As mulheres vão entrar em um dos últimos redutos exclusivamente masculinos. O Corpo de Bombeiros (CB) do Paraná abriu 20 vagas e no próximo ano elas vão fazer parte da corporação. Segundo a professora de Psicologia do Trabalho da Universidade Tuiuti do Paraná (UTP), Marilene Zazula Beatriz, não existe mais áreas onde só os homens atuam. Porém, em muitas delas a supremacia ainda é masculina.

No Corpo de Bombeiros as mulheres vão realizar o mesmo trabalho que os demais soldados. Entre as atividades estão salvamentos aquáticos e em altura e o combate a incêndios. As provas físicas do concurso são parecidas com as dos homens, com pequenas adaptações em virtude das diferenças físicas. No mergulho a quatro metros de profundidade, por exemplo, ao invés de três objetos, elas precisam pegar dois. Na subida de corda, podem usar as mãos e os pés. “A corporação tem grande expectativa. Acredito que elas vão fazer um bom trabalho. Já mostraram a sua capacidade trabalhando como salva-vidas voluntárias durante a temporada de praia”, destaca o tenente Eduardo Gomes Pinheiro, chefe do setor de relações públicas do CB. No entanto, o número de vagas oferecidas para as mulheres ainda é pequeno. Para os homens são 273 vagas.

Guerra dos sexos

Segundo Marilene, as engenharias elétrica e a mecânica também são dominadas pelos homens, e até mesmo dentro de alguns ramos da medicina existe esse desequilíbrio. A maioria dos cardiologistas, por exemplo, é do sexo masculino. Ela explica que isso acontece porque a sociedade ainda define papéis exclusivos para cada sexo. Até mesmo na hora de encaminhar alunos para estágio, empresas revelam preferencia por rapazes ou moças de acordo com a função. “Mas o estágio é apenas um aprendizado”, considera.
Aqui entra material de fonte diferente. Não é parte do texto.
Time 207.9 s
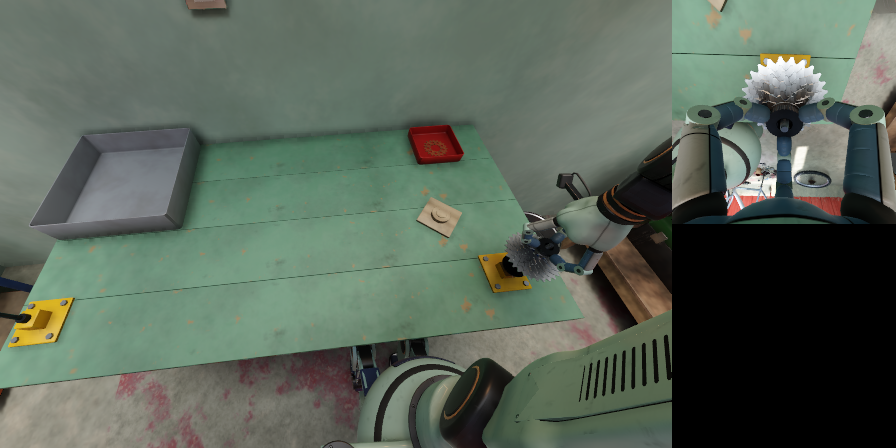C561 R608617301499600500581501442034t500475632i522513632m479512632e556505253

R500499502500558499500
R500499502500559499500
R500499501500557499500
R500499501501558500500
A psicóloga comenta ainda que é comum ouvir as pessoas dizerem que os homens são ousados, possuem auto-confiança e têm capacidade para tomar decisões. Já as mulheres são mais apáticas, buscam apoio e preferem trabalhar em grupo a competir. “As características são comuns em ambos os sexos, variando de pessoa para pessoa”, corrige.

O mundo dos negócios mostra claramente a dificuldade que o sexo feminino tem para alcançar os cargos mais altos. Marilene remete a pesquisas que mostram que apenas 7% delas são presidentes de grandes empresas, e ganham até 16% menos que os homens.

Uma das justificativas masculinas é que as mulheres se preparam menos para o mercado. Mas os números atuais mostram que isso não é verdade. Nas universidades, quando não são a maioria, elas são a metade. Sem contar nas especializações e no estudo de línguas estrangeiras. “O problema é que na hora de escolher entre um homem e uma mulher com a mesma qualificação, geralmente ganha o homem”, afirma Marilene. A psicóloga reconhece também que parte da culpa é das próprias mulheres, afinal elas têm papel decisivo na formação do pensamento dos filhos.

Mas ela reconhece que as coisas estão mudando, e o processo é complicado para ambos os sexos. Para mostrar que são competentes elas vão ter que gastar o dobro da energia, enquanto os homens estão perdendo espaço.